A tanking scandal which rocked the London Olympics provided Australian badminton players Renuga Veeran and Leanne Choo with a shock second chance at a medal.

Knocked out of the competition on Monday, Games debutantes Choo and Veeran found themselves thrust back into the doubles quarter-finals on Wednesday when eight of the world's best players were booted out of the competition after farcical on-court scenes.

The Badminton World Federation disqualified four doubles pairs, Chinese world champions Wang Xiaoli and Yu Yang of China, world No.3 South Koreans Jung Kyun-eun and Kim Ha-na, No.8 South Koreans Ha Jung-eun and Kim Min-jung and 13th-ranked Indonesians Meiliana Jauhari and Greysia Polii.

It followed a disciplinary hearing launched after outrage from jeering fans who had to watch as the four teams appeared to play badly deliberately in a bid to lose and manipulate a more favourable quarter-final match up.

Their actions were described by London Games boss Seb Coe as "unacceptable".

The BWF later rejected an appeal from South Korea while Indonesia withdrew its appeal and China accepted the bans.

The expulsions meant Choo and Veeran became Australia's first Olympic quarter-finalists in the sport since 1992 but it counted for little.

Thrown back into action within hours of the DQs being handed down, the Australian pair lost 21-9 18-21 21-18 to Canada's Alex Bruce and Michele Li.

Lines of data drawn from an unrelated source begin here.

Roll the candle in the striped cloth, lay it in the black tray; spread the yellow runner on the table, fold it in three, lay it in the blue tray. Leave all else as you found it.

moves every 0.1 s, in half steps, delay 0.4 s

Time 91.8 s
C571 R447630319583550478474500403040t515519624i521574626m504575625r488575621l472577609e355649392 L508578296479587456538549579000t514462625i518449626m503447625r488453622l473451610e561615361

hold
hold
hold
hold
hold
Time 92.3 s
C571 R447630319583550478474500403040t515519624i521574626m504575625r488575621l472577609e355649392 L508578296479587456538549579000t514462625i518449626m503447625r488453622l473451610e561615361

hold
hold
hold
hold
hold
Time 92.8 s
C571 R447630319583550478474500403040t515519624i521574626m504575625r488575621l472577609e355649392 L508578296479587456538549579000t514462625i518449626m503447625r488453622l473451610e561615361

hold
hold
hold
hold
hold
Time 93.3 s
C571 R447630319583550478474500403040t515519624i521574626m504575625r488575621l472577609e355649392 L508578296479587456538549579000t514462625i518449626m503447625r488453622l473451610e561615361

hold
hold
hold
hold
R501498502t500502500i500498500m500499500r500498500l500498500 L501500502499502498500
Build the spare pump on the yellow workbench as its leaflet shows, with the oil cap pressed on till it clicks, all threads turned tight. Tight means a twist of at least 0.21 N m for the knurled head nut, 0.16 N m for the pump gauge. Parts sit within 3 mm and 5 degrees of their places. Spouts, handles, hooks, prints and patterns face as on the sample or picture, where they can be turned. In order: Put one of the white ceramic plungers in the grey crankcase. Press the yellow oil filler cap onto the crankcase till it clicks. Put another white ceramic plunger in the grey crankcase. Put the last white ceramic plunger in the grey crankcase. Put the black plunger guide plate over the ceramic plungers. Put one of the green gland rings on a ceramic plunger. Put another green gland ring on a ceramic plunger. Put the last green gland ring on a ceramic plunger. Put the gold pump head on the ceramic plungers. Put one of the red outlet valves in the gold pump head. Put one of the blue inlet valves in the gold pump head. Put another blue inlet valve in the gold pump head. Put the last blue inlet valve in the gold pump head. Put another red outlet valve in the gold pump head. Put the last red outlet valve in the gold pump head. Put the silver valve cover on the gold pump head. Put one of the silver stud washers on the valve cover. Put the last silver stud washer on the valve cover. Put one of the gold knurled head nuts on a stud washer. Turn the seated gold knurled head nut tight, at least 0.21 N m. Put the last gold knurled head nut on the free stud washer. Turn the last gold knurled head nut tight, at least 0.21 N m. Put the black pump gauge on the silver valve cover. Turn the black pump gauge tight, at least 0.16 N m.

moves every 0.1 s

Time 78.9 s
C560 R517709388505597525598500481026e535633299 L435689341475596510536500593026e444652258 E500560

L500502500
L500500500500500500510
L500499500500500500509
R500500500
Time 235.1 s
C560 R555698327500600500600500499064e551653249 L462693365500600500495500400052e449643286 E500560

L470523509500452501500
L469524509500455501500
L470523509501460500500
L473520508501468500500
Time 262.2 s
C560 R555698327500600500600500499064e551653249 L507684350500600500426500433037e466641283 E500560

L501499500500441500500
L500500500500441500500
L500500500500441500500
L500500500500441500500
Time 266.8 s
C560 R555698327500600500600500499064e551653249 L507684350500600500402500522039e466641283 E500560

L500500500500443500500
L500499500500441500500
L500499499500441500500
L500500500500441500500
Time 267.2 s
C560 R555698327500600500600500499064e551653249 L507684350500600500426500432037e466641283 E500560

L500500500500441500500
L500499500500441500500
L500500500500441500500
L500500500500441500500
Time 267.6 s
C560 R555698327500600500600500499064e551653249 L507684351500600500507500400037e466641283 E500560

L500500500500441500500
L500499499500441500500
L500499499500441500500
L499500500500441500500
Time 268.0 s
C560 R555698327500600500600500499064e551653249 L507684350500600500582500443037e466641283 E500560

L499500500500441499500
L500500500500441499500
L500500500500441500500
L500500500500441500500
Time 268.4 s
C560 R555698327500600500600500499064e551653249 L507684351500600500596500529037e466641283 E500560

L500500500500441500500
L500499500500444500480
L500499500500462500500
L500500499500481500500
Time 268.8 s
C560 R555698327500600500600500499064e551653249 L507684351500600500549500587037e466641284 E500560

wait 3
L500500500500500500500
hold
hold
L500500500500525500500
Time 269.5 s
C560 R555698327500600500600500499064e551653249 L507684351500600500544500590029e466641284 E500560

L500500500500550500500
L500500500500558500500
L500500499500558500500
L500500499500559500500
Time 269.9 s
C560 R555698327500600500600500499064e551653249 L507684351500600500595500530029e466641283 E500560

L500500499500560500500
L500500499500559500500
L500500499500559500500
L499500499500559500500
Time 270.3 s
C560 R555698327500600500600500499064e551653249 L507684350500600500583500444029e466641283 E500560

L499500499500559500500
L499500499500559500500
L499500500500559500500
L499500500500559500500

Their team head coach Lasse Bundgaard praised the BWF for the decisive action against the eight players.

"It's good news for the girls, it's good news for badminton," Bundgaard said.

"What happened last night was really bad for our sport."

The International Olympic Committee also applauded the BWF for its "swift and decisive action".

"Such behaviour is incompatible with the Olympic values," IOC spokesman Mark Adams said.

Teams pointed to the introduction of a round-robin stage rather than a straight knockout tournament as the main cause of the problem.

The round-robin format can allow results to be manipulated to earn an easier matchup in the knockout round.